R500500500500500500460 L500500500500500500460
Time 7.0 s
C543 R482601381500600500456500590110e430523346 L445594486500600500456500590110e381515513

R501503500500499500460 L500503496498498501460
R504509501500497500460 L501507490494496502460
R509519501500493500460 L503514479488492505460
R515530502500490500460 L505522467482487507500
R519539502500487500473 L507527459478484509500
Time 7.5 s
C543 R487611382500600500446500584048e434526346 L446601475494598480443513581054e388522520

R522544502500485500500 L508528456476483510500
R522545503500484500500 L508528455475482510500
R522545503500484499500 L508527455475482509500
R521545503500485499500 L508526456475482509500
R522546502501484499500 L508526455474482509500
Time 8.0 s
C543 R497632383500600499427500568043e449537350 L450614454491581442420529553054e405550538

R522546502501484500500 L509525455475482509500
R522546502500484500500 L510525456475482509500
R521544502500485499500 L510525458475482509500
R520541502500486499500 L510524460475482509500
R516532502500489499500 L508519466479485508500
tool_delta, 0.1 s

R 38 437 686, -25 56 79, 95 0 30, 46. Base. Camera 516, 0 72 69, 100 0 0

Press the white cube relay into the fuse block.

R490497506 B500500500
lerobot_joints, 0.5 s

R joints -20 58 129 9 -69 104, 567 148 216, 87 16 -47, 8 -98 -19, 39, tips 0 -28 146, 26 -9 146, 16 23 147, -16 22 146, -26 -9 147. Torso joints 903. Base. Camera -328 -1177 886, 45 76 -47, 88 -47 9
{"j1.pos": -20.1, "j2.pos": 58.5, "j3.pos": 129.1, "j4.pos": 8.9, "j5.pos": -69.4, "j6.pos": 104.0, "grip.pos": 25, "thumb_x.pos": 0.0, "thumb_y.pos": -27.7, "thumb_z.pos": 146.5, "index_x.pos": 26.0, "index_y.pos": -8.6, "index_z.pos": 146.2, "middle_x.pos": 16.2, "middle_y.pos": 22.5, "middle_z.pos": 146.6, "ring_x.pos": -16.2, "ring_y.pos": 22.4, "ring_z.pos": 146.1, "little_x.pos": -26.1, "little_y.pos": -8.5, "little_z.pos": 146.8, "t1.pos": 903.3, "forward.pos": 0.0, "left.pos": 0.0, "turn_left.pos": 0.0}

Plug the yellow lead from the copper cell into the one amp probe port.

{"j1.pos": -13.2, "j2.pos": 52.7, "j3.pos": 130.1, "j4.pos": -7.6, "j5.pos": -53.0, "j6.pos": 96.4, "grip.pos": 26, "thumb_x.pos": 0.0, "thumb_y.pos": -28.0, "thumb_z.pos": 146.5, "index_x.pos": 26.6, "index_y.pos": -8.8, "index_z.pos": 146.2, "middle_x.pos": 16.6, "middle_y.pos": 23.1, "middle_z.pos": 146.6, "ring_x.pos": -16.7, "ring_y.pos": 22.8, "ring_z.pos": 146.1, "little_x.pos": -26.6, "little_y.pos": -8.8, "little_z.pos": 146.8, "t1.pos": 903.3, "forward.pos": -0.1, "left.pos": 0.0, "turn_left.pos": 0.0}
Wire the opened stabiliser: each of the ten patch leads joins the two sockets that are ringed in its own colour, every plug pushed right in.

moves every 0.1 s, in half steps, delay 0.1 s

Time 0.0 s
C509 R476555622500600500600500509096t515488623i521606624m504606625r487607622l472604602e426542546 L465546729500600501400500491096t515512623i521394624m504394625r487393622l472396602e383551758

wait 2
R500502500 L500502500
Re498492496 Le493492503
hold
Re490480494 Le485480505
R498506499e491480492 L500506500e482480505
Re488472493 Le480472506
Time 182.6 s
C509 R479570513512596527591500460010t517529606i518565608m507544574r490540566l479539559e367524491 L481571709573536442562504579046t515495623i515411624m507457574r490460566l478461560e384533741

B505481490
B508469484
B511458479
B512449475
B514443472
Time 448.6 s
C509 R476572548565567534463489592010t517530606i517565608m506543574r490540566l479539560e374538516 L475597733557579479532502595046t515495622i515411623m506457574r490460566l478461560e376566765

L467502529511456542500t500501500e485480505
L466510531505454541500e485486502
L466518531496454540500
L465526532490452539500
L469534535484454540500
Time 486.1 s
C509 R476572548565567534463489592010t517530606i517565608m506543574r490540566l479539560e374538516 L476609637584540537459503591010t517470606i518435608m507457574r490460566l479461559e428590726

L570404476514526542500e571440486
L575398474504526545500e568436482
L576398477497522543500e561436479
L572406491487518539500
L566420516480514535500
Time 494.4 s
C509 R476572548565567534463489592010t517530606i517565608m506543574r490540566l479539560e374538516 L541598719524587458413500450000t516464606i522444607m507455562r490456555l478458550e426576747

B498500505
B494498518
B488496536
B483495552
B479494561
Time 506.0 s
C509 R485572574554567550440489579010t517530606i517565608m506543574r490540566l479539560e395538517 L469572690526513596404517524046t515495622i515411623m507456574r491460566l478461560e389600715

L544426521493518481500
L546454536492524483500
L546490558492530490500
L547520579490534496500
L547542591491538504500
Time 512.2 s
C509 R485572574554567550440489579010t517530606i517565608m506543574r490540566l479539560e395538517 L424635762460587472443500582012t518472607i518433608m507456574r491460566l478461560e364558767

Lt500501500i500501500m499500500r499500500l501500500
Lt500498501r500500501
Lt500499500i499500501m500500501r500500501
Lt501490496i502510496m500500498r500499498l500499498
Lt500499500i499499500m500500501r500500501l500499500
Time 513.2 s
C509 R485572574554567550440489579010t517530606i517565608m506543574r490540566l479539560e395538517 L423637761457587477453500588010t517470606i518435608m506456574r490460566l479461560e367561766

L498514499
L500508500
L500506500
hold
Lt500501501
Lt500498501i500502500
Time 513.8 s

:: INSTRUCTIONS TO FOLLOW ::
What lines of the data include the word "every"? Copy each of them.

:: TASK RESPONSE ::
Wire the opened stabiliser: each of the ten patch leads joins the two sockets that are ringed in its own colour, every plug pushed right in.
moves every 0.1 s, in half steps, delay 0.1 s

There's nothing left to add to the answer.